National brain tumour research funding needs to increase to £35 million a year
Student set to graduate after studies halted by brain tumour
A 22-year-old student, who is on track to graduate after halting his studies during treatment for a brain tumour, is sharing his story this Brain Tumour Awareness Month.
Ned Hilton was enjoying his first year of student life when, in 2017, he noticed a change in the hearing of his right ear. After returning from a period of studying abroad, Ned was referred for an MRI scan. He said: “As I began the second year of my degree, I never imagined I’d receive news that I had a brain tumour.”

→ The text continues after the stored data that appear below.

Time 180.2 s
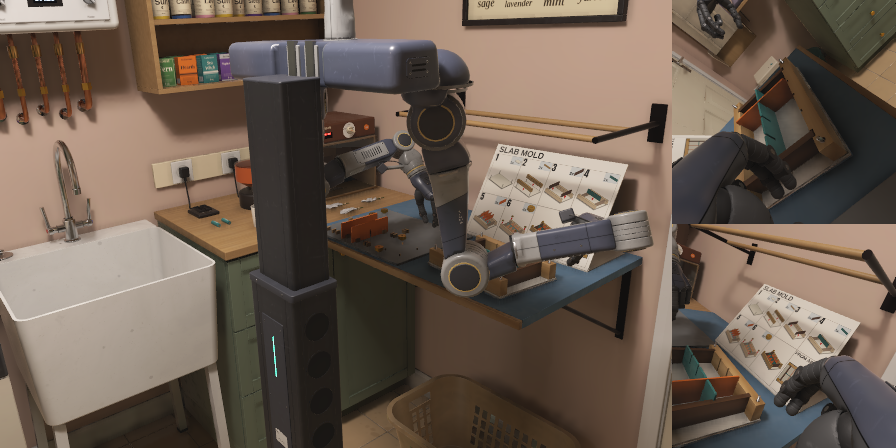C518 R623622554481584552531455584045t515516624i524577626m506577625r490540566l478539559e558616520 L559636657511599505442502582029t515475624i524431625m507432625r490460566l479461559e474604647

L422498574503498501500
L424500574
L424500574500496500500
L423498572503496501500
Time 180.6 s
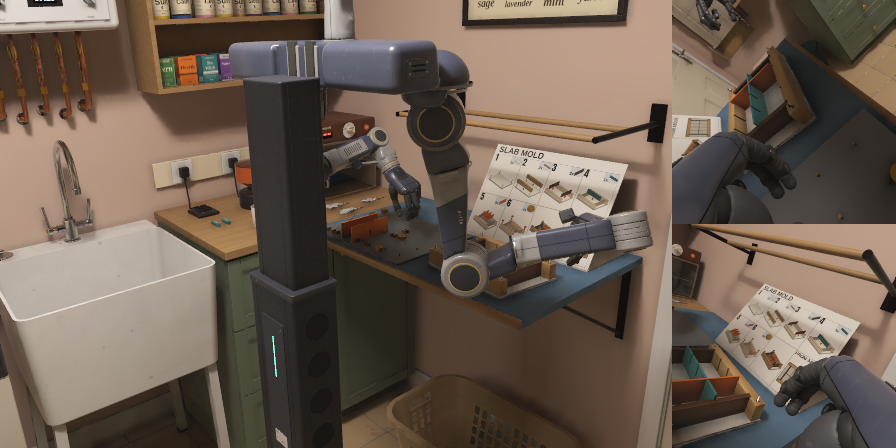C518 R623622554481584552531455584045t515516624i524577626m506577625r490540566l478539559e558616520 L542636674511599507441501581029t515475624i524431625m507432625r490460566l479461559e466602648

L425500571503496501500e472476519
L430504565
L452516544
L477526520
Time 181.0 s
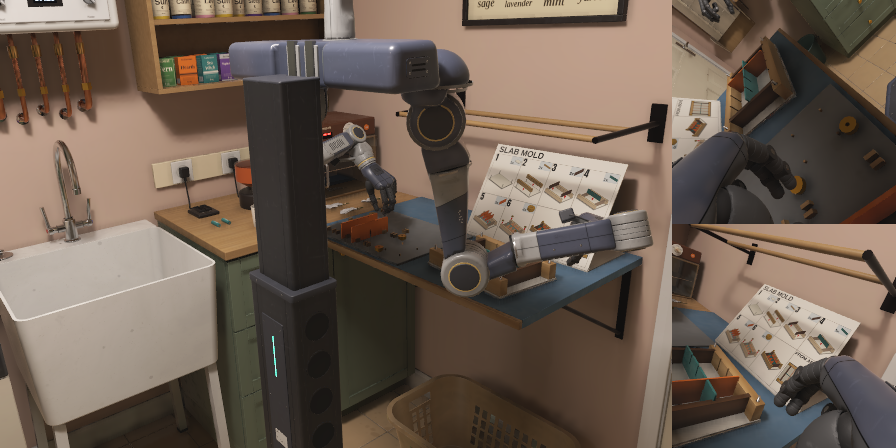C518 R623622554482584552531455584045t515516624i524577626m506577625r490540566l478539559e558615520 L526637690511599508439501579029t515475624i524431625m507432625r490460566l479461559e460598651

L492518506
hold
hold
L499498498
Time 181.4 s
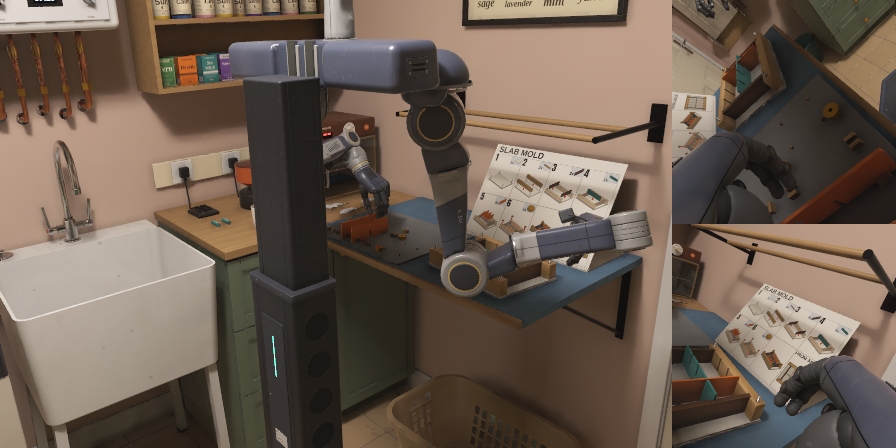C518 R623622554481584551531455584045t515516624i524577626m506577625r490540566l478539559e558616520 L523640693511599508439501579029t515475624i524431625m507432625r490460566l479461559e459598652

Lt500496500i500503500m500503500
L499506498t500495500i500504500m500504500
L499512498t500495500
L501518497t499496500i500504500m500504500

Initially, Ned was told that the tumour was a low-grade acoustic neuroma, but a subsequent MRI scan showed that the diagnosis was more serious than first thought and a biopsy revealed that it was a grade 4 medulloblastoma. Ned underwent two surgeries, followed by radiotherapy and chemotherapy and, in March 2020, his scan results were clear.
During Facial Palsy Awareness Week, Ned has shared how he suffered from drooping on one side of his face as a result of his tumour and invasive surgeries. He has undergone further surgery to repair the nerve endings and with the support of facial physio, he continues to regain control of his face.
Having taken a leave of absence from his degree, Ned returned to university last September to continue studying for a Bachelor of Arts (BA) in Modern Languages at the University of Birmingham. He has already defied the odds, studying abroad as part of his placement year and is set to graduate next summer.
He added: “This was my way of saying to the world: ‘yes, I am a slightly different person but my ambitions are still the same’.”